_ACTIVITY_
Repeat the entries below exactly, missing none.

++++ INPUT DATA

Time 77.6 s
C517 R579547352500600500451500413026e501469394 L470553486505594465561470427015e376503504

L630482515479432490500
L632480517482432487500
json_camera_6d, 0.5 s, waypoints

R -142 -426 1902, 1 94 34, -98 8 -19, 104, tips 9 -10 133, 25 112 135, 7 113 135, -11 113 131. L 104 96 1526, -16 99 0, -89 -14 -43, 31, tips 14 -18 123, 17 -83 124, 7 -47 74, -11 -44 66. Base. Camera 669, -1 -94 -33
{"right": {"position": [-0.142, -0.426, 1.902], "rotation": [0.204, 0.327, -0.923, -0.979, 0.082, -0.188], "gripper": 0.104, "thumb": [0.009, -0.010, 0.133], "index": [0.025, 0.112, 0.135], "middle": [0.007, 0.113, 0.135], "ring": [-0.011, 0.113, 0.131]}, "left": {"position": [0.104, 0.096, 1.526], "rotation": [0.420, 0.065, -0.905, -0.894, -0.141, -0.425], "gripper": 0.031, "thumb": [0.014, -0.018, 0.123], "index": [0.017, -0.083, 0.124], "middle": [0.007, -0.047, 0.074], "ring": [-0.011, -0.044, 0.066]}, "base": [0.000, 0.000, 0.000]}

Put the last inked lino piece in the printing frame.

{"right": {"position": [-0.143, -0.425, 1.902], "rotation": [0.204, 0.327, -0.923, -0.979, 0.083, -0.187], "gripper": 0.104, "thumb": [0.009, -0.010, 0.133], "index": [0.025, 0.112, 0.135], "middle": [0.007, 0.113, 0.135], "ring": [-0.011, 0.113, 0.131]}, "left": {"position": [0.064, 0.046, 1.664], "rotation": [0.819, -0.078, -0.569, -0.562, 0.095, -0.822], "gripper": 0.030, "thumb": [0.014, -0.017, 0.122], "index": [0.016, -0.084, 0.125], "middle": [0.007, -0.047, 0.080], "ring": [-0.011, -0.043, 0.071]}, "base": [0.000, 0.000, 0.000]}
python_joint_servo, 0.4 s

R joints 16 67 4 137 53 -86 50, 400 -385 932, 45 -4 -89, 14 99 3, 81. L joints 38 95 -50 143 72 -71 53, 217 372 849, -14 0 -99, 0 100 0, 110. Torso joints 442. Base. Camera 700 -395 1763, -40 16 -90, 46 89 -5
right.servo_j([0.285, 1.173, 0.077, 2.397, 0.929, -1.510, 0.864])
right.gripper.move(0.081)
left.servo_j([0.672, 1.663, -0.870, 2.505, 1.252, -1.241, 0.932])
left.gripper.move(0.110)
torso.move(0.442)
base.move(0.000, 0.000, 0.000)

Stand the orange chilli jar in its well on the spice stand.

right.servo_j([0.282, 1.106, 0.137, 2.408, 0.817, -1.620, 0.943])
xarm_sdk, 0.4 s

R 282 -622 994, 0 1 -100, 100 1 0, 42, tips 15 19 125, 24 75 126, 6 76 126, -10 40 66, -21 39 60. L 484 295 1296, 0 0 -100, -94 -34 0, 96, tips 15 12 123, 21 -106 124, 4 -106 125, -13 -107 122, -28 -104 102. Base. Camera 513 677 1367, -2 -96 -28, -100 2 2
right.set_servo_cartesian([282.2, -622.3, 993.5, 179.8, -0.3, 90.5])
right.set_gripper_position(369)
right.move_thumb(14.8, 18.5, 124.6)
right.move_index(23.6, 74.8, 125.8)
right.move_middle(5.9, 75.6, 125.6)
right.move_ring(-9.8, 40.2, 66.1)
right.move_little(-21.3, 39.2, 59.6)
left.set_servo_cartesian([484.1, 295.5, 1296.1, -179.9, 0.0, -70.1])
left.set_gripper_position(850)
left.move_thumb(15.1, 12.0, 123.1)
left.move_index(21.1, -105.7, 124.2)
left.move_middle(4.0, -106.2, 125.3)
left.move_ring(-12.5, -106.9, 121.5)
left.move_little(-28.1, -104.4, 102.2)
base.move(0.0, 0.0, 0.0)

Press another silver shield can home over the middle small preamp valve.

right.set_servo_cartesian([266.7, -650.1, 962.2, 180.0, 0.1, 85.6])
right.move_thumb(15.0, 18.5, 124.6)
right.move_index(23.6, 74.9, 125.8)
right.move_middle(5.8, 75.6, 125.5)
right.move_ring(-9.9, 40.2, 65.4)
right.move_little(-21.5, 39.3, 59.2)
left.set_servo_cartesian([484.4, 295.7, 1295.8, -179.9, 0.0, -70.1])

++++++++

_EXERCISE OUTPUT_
Time 77.6 s
C517 R579547352500600500451500413026e501469394 L470553486505594465561470427015e376503504

L630482515479432490500
L632480517482432487500
json_camera_6d, 0.5 s, waypoints

R -142 -426 1902, 1 94 34, -98 8 -19, 104, tips 9 -10 133, 25 112 135, 7 113 135, -11 113 131. L 104 96 1526, -16 99 0, -89 -14 -43, 31, tips 14 -18 123, 17 -83 124, 7 -47 74, -11 -44 66. Base. Camera 669, -1 -94 -33
{"right": {"position": [-0.142, -0.426, 1.902], "rotation": [0.204, 0.327, -0.923, -0.979, 0.082, -0.188], "gripper": 0.104, "thumb": [0.009, -0.010, 0.133], "index": [0.025, 0.112, 0.135], "middle": [0.007, 0.113, 0.135], "ring": [-0.011, 0.113, 0.131]}, "left": {"position": [0.104, 0.096, 1.526], "rotation": [0.420, 0.065, -0.905, -0.894, -0.141, -0.425], "gripper": 0.031, "thumb": [0.014, -0.018, 0.123], "index": [0.017, -0.083, 0.124], "middle": [0.007, -0.047, 0.074], "ring": [-0.011, -0.044, 0.066]}, "base": [0.000, 0.000, 0.000]}

Put the last inked lino piece in the printing frame.

{"right": {"position": [-0.143, -0.425, 1.902], "rotation": [0.204, 0.327, -0.923, -0.979, 0.083, -0.187], "gripper": 0.104, "thumb": [0.009, -0.010, 0.133], "index": [0.025, 0.112, 0.135], "middle": [0.007, 0.113, 0.135], "ring": [-0.011, 0.113, 0.131]}, "left": {"position": [0.064, 0.046, 1.664], "rotation": [0.819, -0.078, -0.569, -0.562, 0.095, -0.822], "gripper": 0.030, "thumb": [0.014, -0.017, 0.122], "index": [0.016, -0.084, 0.125], "middle": [0.007, -0.047, 0.080], "ring": [-0.011, -0.043, 0.071]}, "base": [0.000, 0.000, 0.000]}
python_joint_servo, 0.4 s

R joints 16 67 4 137 53 -86 50, 400 -385 932, 45 -4 -89, 14 99 3, 81. L joints 38 95 -50 143 72 -71 53, 217 372 849, -14 0 -99, 0 100 0, 110. Torso joints 442. Base. Camera 700 -395 1763, -40 16 -90, 46 89 -5
right.servo_j([0.285, 1.173, 0.077, 2.397, 0.929, -1.510, 0.864])
right.gripper.move(0.081)
left.servo_j([0.672, 1.663, -0.870, 2.505, 1.252, -1.241, 0.932])
left.gripper.move(0.110)
torso.move(0.442)
base.move(0.000, 0.000, 0.000)

Stand the orange chilli jar in its well on the spice stand.

right.servo_j([0.282, 1.106, 0.137, 2.408, 0.817, -1.620, 0.943])
xarm_sdk, 0.4 s

R 282 -622 994, 0 1 -100, 100 1 0, 42, tips 15 19 125, 24 75 126, 6 76 126, -10 40 66, -21 39 60. L 484 295 1296, 0 0 -100, -94 -34 0, 96, tips 15 12 123, 21 -106 124, 4 -106 125, -13 -107 122, -28 -104 102. Base. Camera 513 677 1367, -2 -96 -28, -100 2 2
right.set_servo_cartesian([282.2, -622.3, 993.5, 179.8, -0.3, 90.5])
right.set_gripper_position(369)
right.move_thumb(14.8, 18.5, 124.6)
right.move_index(23.6, 74.8, 125.8)
right.move_middle(5.9, 75.6, 125.6)
right.move_ring(-9.8, 40.2, 66.1)
right.move_little(-21.3, 39.2, 59.6)
left.set_servo_cartesian([484.1, 295.5, 1296.1, -179.9, 0.0, -70.1])
left.set_gripper_position(850)
left.move_thumb(15.1, 12.0, 123.1)
left.move_index(21.1, -105.7, 124.2)
left.move_middle(4.0, -106.2, 125.3)
left.move_ring(-12.5, -106.9, 121.5)
left.move_little(-28.1, -104.4, 102.2)
base.move(0.0, 0.0, 0.0)

Press another silver shield can home over the middle small preamp valve.

right.set_servo_cartesian([266.7, -650.1, 962.2, 180.0, 0.1, 85.6])
right.move_thumb(15.0, 18.5, 124.6)
right.move_index(23.6, 74.9, 125.8)
right.move_middle(5.8, 75.6, 125.5)
right.move_ring(-9.9, 40.2, 65.4)
right.move_little(-21.5, 39.3, 59.2)
left.set_servo_cartesian([484.4, 295.7, 1295.8, -179.9, 0.0, -70.1])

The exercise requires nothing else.